The Electronic Medical Record
Both Article 9 (2) lit. (h) (individual health) and Article 9 (2) lit. (i) (public health) enable Member States to determine when the processing of health data for these two purposes is necessary. Thus, there are so-called opening clauses giving Member States great flexibility to adopt their own national regulations without violating the GDPR. In this context, corresponding provisions in the German Social Security Code V (SGB V) could be introduced, which not only allow an electronic patient record having the format of a health card, but also of an app on the smartphone. Although the opening clauses of the GDPR and SGB V thus make it possible to introduce the electronic patient file, their respective use in individual cases must always be dependent on the respectively given consent of the patient (or the other permission norms of Article 9 (2) GDPR). If German State Minister for Digitisation Bär in this regard has spoken of a relaxation of standards for data protection to introduce and use the electronic medical record, there are considerable doubts whether the use of the patient record would be compatible with the GDPR without the consent of the patient and outside the provisions of Article 9 (2) GDPR.
The current proposal for reform on Article 305 (1) SGB V expressly stipulates such a need for consent to use the electronic patient record. However, it remains uncertain whether under the proposed version of Article 305 (1) SGB V “providers of electronic medical records” would not be able to undermine the consent requirement, since the current wording of the reform proposal enables such an exemption by allowing easier access for such providers. This probably represents a violation of the consent requirement of the GDPR.
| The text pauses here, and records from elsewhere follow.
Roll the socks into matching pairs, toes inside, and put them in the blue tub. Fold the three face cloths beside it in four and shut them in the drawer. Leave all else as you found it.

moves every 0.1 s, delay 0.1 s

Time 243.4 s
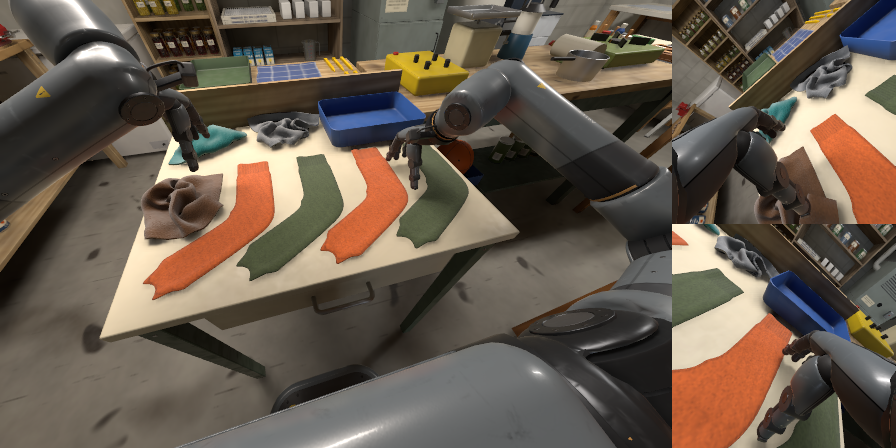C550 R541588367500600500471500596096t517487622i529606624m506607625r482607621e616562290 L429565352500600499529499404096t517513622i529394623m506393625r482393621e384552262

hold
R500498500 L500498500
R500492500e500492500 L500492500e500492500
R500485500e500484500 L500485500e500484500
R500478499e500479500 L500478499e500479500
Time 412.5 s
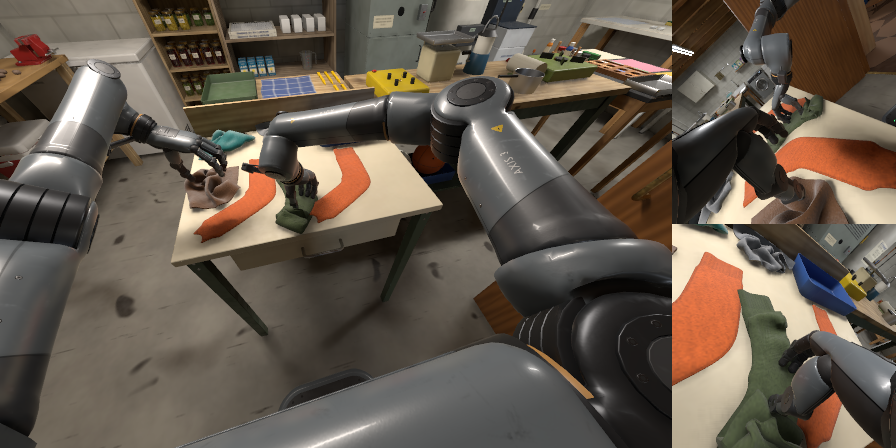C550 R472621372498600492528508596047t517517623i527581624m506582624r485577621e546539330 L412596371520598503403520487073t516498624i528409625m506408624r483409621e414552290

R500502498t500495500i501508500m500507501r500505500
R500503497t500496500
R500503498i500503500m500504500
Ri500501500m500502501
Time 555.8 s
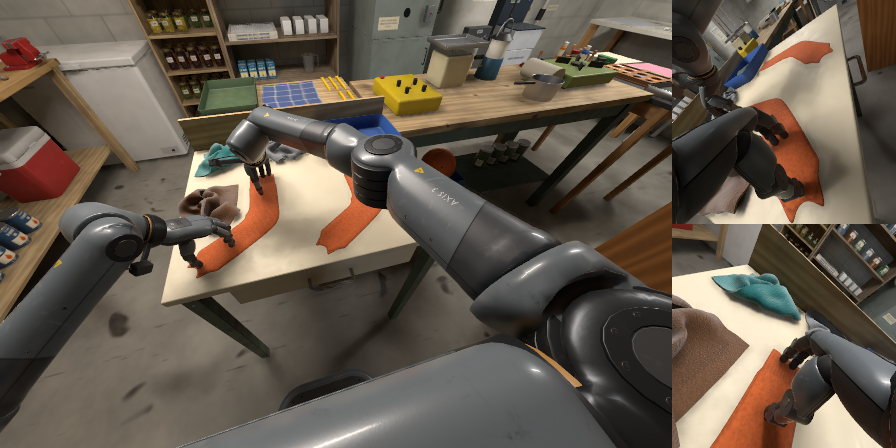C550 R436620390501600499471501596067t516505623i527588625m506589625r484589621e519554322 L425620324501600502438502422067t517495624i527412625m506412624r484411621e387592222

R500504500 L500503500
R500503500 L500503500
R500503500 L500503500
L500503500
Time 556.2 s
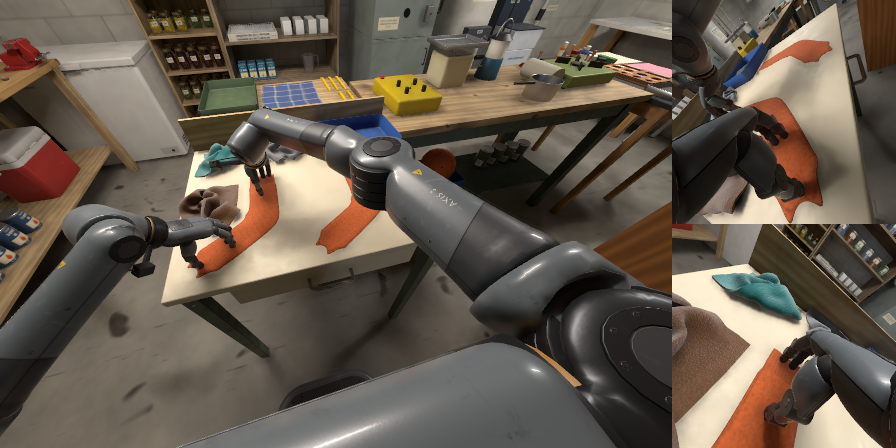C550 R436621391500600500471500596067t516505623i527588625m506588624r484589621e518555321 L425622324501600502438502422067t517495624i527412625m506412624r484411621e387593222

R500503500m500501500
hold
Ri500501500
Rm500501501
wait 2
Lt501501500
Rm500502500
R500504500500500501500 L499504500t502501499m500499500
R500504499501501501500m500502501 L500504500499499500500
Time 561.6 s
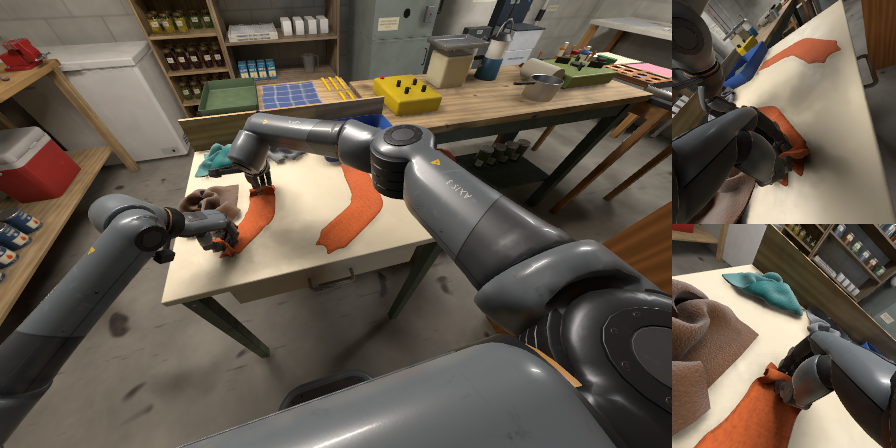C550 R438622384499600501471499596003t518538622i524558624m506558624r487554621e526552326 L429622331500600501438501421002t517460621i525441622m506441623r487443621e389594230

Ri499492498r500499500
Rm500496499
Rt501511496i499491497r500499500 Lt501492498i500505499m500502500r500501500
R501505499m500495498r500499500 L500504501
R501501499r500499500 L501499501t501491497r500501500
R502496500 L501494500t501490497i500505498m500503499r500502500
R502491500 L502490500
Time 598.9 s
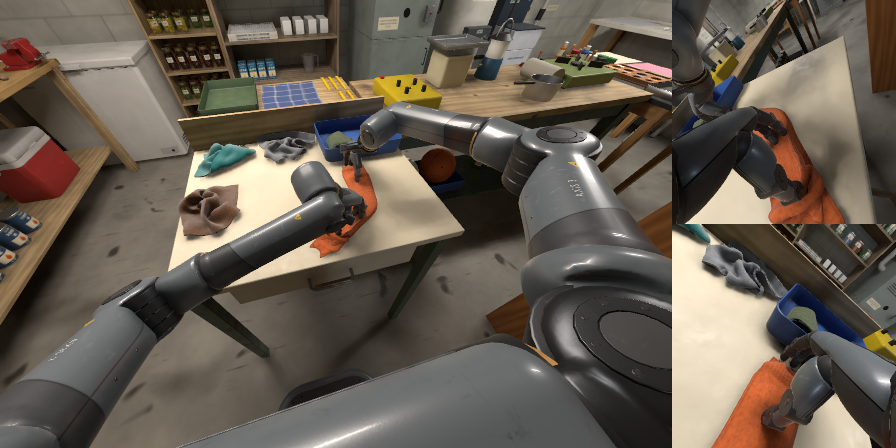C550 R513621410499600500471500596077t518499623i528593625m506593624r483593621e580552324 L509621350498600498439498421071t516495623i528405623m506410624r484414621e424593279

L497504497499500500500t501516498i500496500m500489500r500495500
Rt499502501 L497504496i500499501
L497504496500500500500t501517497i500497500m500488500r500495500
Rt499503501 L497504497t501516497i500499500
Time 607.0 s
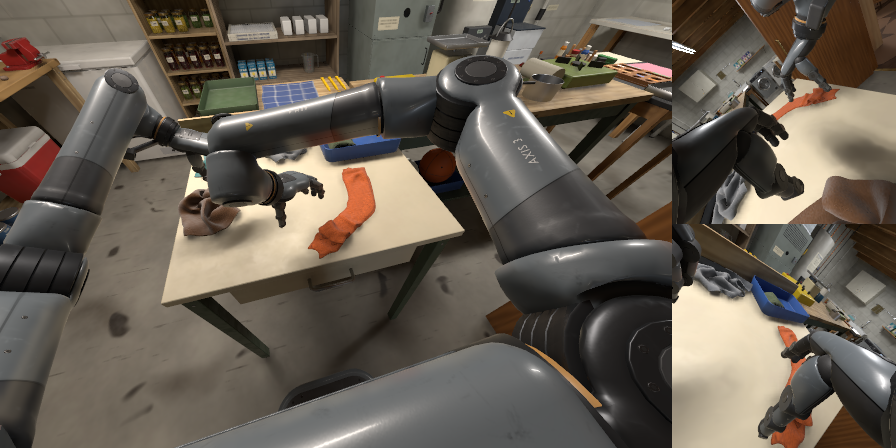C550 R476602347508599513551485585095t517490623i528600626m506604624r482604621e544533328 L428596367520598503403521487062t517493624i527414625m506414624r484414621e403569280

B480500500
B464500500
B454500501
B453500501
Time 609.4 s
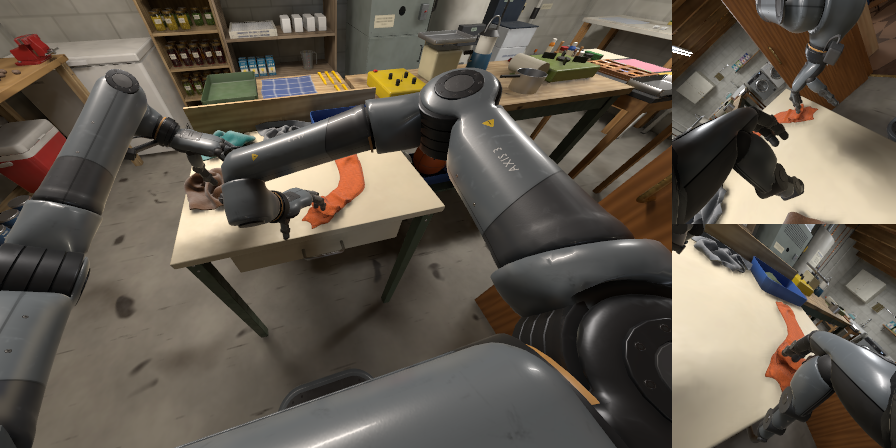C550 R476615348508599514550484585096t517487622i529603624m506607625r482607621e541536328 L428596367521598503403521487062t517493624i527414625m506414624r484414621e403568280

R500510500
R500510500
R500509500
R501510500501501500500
Big Data analyses of health data happen in different applications. For example, such analyses can also prevent the spreading of diseases and optimise the need-based supply of medicines and medical devices. For both reasons, therefore, they may be founded upon Article 9 (2) lit. (i) GDPR (protection of public health and ensuring the quality of medicinal products and medical devices). However, the data subject rights, such as the right of revocation – which is mostly difficult to implement in respect of big data analyses – must always be considered. In order to meet these challenges, the principles of pseudonymisation and anonymisation must be taken into account. This also applies in the event, that the Member States decide to use the opening clauses – which are also available in this context.
Conclusion and Recommendation for Action
Upon evaluation to the GDPR, health data represent data, which is particularly sensitive and therefore particularly worthy of protection. Regardless of whether these data are processed on the basis of national law or based on the GDPR, one must always ensure a legal basis for their processing. If the legal requirements are met in each individual case and their conformity with GDPR has also been checked, the processing of health data in new digital applications will be admissible.